Last weekend, I did it – that “C” word most black girls tremble at the sound of: The Big Chop. I cut my hair and began my journey back to happier, healthier hair. Ever since, I’ve received the most discouraging looks from people in my heavily Caucasian populated neighbourhood and others in the workplace. Fair enough, it was a drastic change from Becky with the ‘good hair’ to Bon Qui Qui with the big mouth, but damn! Although at times, I was not directly facing anyone, I could still feel them gazing my way for far too long. I was beginning to think that I had something ridiculously offensive written on my forehead or perhaps a “kick me” sign taped to the back of my polar neck. Yet still, I can, with good grace, say that this transition was one of the best decisions I have made in a while. It does have its benefits; for example, my fro provides great cushion for those unbearably boring days in the office when I need to take a power nap on my desk in the middle of the work day (weave 0-1 natural hair).
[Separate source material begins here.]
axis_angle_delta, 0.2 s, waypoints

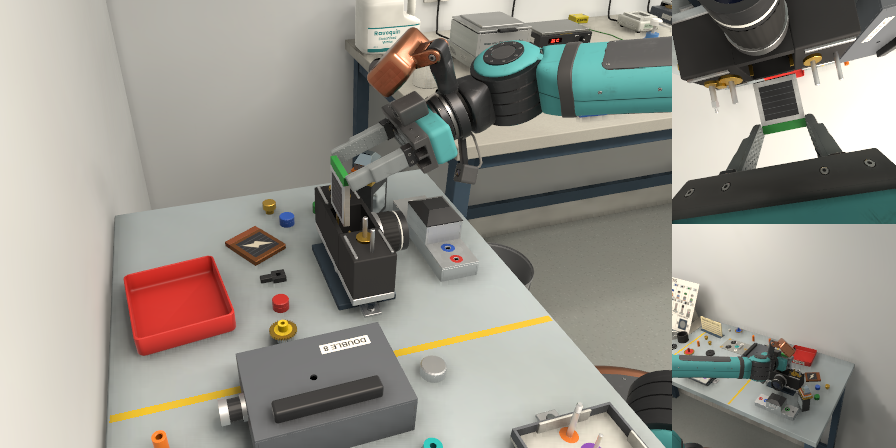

Yesterday, I was called into my superior’s office and was told that I should “consider putting my extensions back in” because my GOD GIVEN hair is apparently “unprofessional in a work environment”. Because it’s not at all unsavory for people assume that the hair upon any and every black woman’s head which doesn’t resemble a sponge microphone cover, must be store bought, right? How hilarious…. The hair that GROWS OUT OF MY OWN HEAD, is “unprofessional.” The notion that black hair, minus the European-style appearance, is improper is not only ridiculous but discriminatory. Why did he stop there? He may as well have asked me to bleach my skin so I can assimilate around the office. “You seem different lately… Troubled. Is everything alright at home? Financially?” Amazing. Those words came straight from the horse’s mouth. Because by his logic, an afro is a symbol of distress it appears… It’s the equivalent of throwing up the Bat Signal to locate all other radical black feminists – a cry for help. Right? Wrong. I don’t grasp why he fails to understand that wearing my hair in it’s natural form is not a rebellious statement or a sign of me joining some sort of counterculture. It’s just me. Hannah Stephens.

In all my time at HappyHour, I had never felt so offended…. And I’ve taken my fair share of offense. I can understand that going natural would seem a bold move. And I knew it would draw attention to me, forcing me out of my wallflower customs. Though, what I didn’t expect, was for my employer to order me to straighten my hair or “try and pull it back into a ponytail or bun,” because it was “distracting” and a “violation” of what is expected from employees. What a damn shame.

As you’ve probably guessed, I quit my job. And as sad as that is, at least my hair has grown 1.5inches. I suppose that’s something… Right?